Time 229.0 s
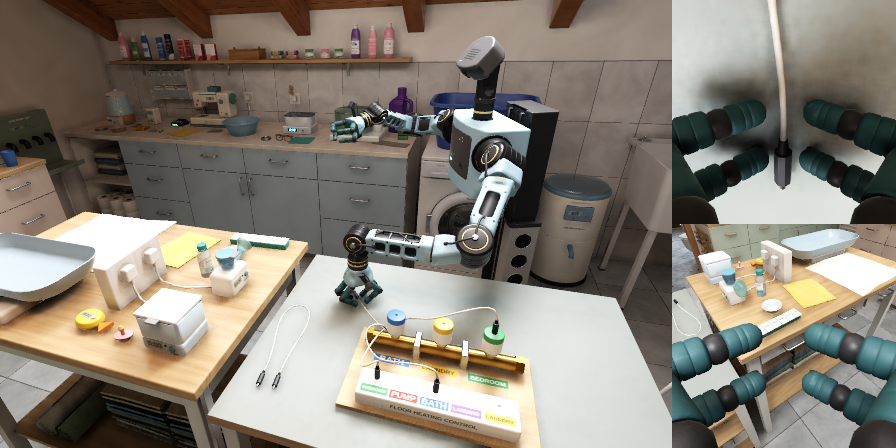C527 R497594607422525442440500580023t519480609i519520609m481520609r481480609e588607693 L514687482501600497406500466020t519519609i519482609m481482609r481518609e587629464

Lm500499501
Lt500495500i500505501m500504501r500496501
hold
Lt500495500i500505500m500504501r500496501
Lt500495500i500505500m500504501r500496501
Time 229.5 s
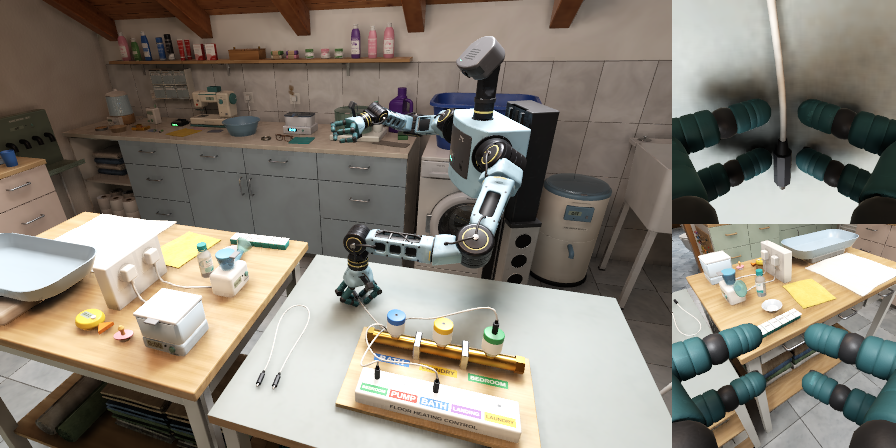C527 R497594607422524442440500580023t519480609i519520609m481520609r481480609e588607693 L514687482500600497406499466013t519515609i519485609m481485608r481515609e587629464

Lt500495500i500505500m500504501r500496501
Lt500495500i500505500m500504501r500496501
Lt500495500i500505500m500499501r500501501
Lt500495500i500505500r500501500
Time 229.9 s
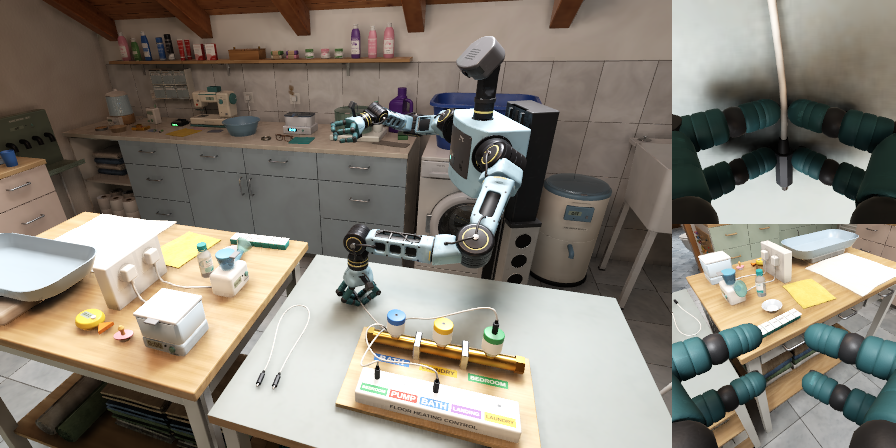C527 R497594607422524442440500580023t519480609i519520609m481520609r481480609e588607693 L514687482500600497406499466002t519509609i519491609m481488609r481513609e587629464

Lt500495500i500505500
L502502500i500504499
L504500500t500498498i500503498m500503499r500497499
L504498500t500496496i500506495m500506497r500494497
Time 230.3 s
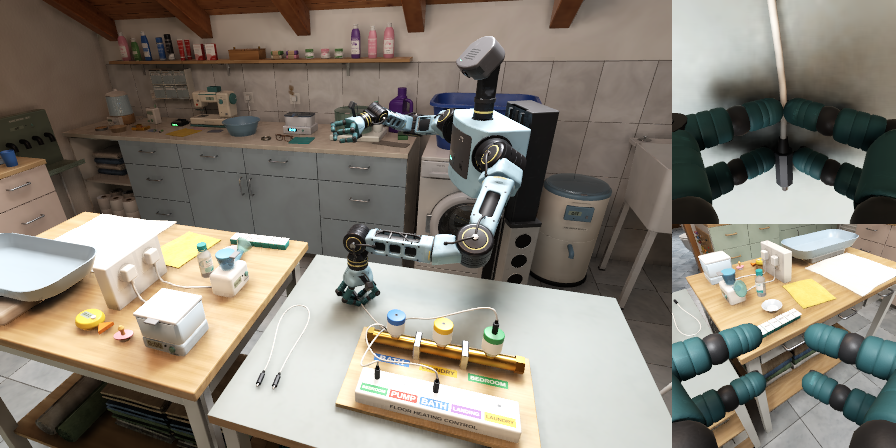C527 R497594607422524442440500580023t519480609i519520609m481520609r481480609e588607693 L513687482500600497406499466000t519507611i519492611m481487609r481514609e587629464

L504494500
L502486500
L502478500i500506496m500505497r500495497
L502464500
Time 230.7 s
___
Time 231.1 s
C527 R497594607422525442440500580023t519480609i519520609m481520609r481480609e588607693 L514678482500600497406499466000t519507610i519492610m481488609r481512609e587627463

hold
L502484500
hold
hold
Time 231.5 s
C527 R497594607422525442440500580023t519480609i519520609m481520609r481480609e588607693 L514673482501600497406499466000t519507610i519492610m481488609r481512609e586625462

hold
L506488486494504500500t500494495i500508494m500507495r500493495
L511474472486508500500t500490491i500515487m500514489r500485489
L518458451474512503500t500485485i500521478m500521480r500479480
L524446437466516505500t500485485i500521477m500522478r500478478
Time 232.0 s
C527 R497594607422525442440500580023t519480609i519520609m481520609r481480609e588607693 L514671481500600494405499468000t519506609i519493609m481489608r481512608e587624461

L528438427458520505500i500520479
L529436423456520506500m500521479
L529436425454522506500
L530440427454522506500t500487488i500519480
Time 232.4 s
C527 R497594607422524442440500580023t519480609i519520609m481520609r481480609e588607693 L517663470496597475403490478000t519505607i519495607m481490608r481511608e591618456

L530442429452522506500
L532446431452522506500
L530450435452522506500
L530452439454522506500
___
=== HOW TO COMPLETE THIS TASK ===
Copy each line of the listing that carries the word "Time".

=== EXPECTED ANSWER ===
Time 229.0 s
Time 229.5 s
Time 229.9 s
Time 230.3 s
Time 230.7 s
Time 231.1 s
Time 231.5 s
Time 232.0 s
Time 232.4 s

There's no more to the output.